Ссылаясь на германские, австрийские и швейцарские газеты, часть из которых, в свою очередь, ссылалась на неназванную Милюковым московскую газету, он обвинял императрицу, правительство, правых во взяточничестве, непрофессионализме, подготовке сепаратного мира из-за страха перед революцией, сознательном сопротивлении работе Земгора и ЦВПК, намекал на то, что разгром Румынии был следствием «глупости или измены», и требовал нового политического процесса по образцу Сухомлиновского10. В своей речи он фактически рассекретил двух чиновников по особым поручениям, действовавших в Швейцарии по заданию русского военного агента во Франции полковника А. А. Игнатьева. Кроме того, по распоряжению департамента полиции они должны были собрать информацию по политическому масонству11. Неизвестно, знал ли об этом Милюков, но это не помешало ему намекнуть, что через эти каналы зондируется возможность заключения сепаратного мира, что вызвало немедленный протест русского атташе.
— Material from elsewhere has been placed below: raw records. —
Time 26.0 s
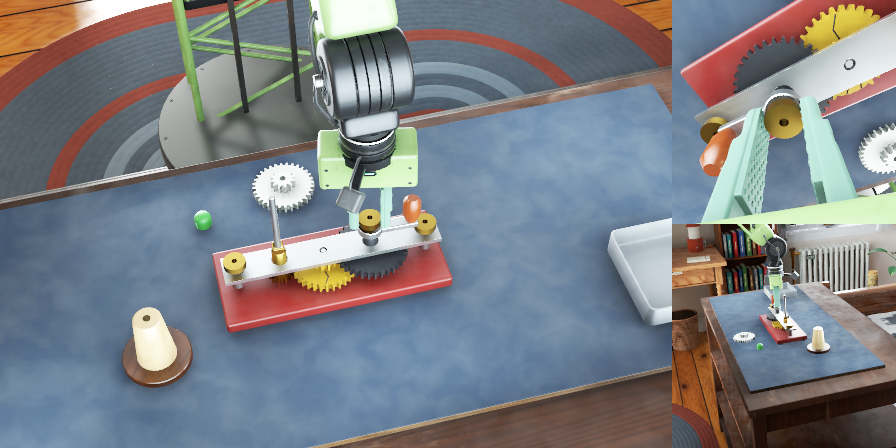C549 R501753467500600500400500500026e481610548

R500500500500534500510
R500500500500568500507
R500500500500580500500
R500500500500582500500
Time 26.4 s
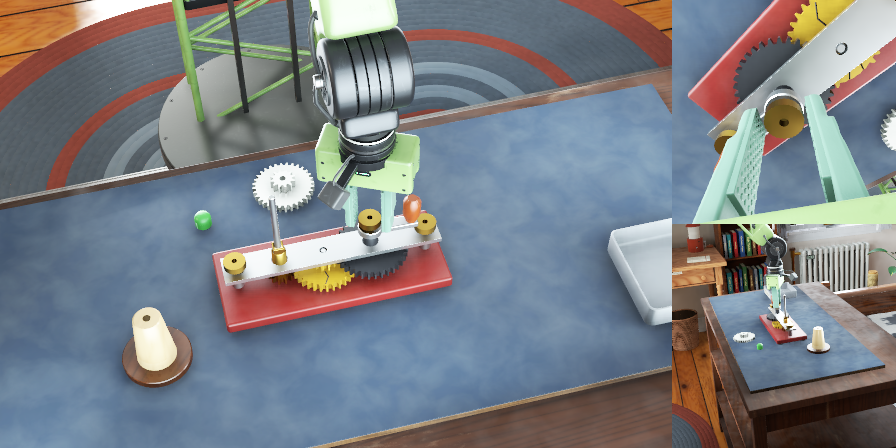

В сообщении на имя генерал-квартирмейстера Юго-Западного фронта он писал: «Считаю своим нравственным долгом доложить Вашему превосходительству, что г. Ратаев и чиновник Лебедев руководят каждый отдельной организацией в нашей агентурной разведке, и каждая поездка их, равно и сношения их в Швейцарии мне всегда известны. Я категорически утверждаю, что г. Милюков, называя с трибуны Государственной думы эти два имени, имеет ложные донесения об их деятельности и что ни г. Ратаев, ни г. Лебедев никаких подобных поручений ни от кого не получали. Выдавая так опрометчиво наши военные секреты, член Государственной думы принес нам вред, о размерах коего сейчас судить еще нельзя. Донося о всем вышеизложенном, ходатайствую перед Вашим превосходительством принять зависящие меры об ограждении впоследствии честных имен моих сотрудников от брошенного в них позорного обвинения. Доношу, что мною будут приняты все меры, чтобы по возможности уменьшить вред, принесенный г. Милюковым делу нашей агентурной разведки»12.